Pre-Foreclosure/Notice of Default (NOD) or Lis Pendens Filed by Lender/Short Sale


  • Seller will be motivated for fast sale, increasing buyer’s bargaining power.
  • Buyer can do all standard inspections, including researching title during due diligence/contingency period.


  • Unless purchase price will pay mortgage(s) and closing costs in full, lender’s approval of price and terms of sale will be required (i.e. short sale).
  • Lender may not approve price, seller concessions or closing cost credits.
  • Short sale may take 45-90 days to close.
  • Sellers still have to move out.

Foreclosure Auction


  • Property will be sold for outstanding mortgage balance owed to foreclosing mortgage holder -- this can be a low price for the property.
  • Cash payment requirements reduce competition.


  • Auction purchase price must be paid in cash on the same day as the auction -- no mortgage is usually allowed.
  • No inspections allowed; as-is sale.
  • Buyer may take property and owe other liens, back taxes and mortgages. Buyer must research state of title prior to auction.
  • Bank cannot provide disclosures as to property history/condition issues.
  • If bank believes auction will not recover a good price, bank may buy the property at auction.
  • Property condition might be suspect due to damage done by upset homeowners.
  • No commissions or attorney’s fees will be paid; buyer must pay for their own representation.

Post-Foreclosure Bank-Owned Property REO (Real Estate Owned by Lender)

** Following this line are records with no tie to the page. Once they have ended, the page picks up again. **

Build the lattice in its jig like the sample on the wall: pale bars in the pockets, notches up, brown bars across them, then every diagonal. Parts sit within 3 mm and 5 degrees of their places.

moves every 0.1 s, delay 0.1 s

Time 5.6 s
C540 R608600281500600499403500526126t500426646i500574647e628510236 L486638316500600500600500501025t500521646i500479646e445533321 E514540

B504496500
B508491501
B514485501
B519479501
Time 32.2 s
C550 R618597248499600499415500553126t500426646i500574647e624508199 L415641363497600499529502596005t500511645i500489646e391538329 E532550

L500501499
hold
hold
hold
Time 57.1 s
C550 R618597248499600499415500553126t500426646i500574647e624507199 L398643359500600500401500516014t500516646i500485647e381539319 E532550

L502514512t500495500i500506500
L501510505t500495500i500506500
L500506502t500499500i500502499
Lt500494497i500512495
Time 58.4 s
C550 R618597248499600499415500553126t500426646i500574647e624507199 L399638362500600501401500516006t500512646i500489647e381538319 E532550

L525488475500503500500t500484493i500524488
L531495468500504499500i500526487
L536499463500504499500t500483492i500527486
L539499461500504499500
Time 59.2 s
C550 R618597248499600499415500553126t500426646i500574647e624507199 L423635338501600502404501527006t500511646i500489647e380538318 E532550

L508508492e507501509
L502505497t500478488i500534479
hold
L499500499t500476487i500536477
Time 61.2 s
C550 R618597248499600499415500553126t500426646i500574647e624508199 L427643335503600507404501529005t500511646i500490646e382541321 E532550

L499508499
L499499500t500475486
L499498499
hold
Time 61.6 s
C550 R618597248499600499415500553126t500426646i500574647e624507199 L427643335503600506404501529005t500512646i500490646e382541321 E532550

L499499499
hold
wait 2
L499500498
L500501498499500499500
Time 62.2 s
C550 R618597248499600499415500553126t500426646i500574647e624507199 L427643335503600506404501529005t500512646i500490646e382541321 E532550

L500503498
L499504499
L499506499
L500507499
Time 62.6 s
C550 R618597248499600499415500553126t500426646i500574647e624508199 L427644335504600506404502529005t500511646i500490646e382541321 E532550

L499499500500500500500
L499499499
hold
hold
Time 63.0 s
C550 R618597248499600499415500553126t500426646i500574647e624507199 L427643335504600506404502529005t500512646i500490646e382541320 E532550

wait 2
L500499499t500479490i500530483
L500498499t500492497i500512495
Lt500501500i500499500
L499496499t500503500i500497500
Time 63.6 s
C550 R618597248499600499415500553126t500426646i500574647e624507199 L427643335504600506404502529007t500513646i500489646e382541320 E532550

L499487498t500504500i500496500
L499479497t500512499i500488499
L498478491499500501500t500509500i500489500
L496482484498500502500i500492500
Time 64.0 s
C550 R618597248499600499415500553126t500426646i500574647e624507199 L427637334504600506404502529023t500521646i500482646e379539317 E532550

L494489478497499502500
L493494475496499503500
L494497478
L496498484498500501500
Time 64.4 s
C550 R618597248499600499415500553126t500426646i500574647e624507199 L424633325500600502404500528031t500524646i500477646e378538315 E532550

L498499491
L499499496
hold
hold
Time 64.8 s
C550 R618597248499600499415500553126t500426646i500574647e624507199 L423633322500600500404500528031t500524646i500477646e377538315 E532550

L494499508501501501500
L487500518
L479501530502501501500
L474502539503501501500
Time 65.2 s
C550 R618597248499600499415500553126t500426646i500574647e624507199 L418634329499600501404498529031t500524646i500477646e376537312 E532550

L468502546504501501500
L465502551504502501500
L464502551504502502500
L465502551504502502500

  • Bank is motivated to get property sold and will negotiate price, down payment, closing costs, escrow length, etc.
  • Title will be clear; buyer will not take on any liens, mortgage or back taxes of prior owners.
  • Inspections and mortgage financing are allowed within normal due diligence/contingency period.
  • House will be vacant.
  • Property will usually be listed on MLS; bank will pay real estate agent's commission.
  • REO sales close within a normal escrow period of time.


  • Bank will not agree to do any repairs; as-is sale.
  • Bank will usually require additional paperwork.
  • Bank cannot provide disclosures as to property history/condition issues.